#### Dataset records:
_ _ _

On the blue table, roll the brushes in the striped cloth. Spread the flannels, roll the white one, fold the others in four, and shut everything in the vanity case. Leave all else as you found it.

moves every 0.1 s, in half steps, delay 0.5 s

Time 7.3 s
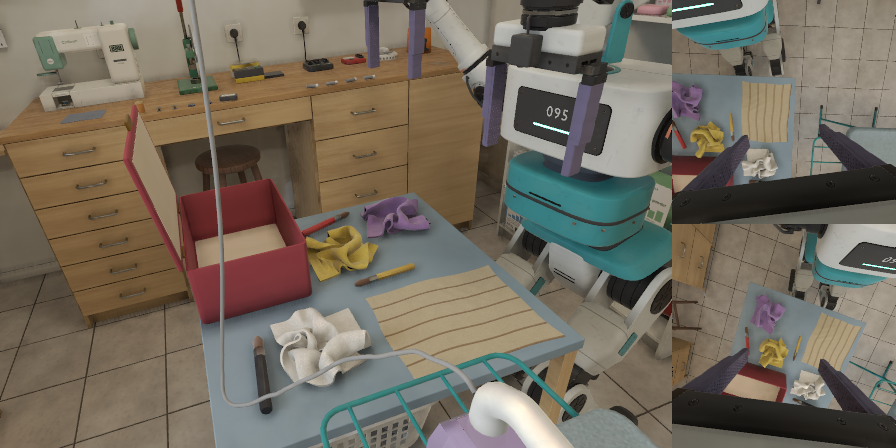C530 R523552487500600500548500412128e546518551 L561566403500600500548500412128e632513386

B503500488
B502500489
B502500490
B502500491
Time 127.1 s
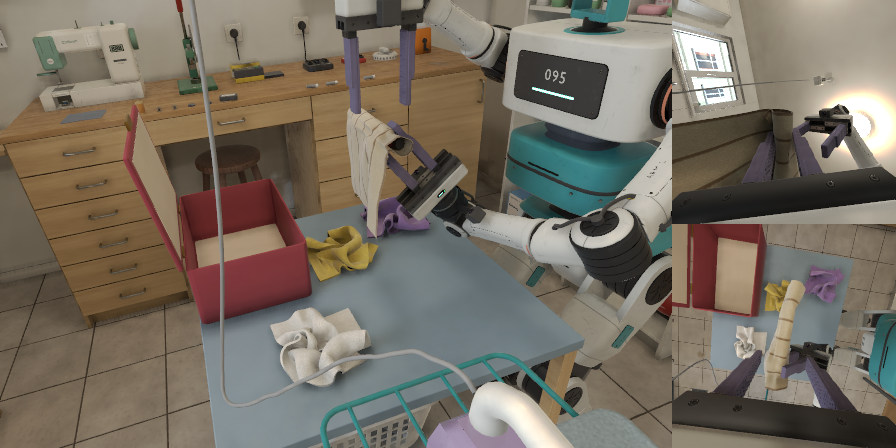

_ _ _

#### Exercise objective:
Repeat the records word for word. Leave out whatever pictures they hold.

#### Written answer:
On the blue table, roll the brushes in the striped cloth. Spread the flannels, roll the white one, fold the others in four, and shut everything in the vanity case. Leave all else as you found it.

moves every 0.1 s, in half steps, delay 0.5 s

Time 7.3 s
C530 R523552487500600500548500412128e546518551 L561566403500600500548500412128e632513386

B503500488
B502500489
B502500490
B502500491
Time 127.1 s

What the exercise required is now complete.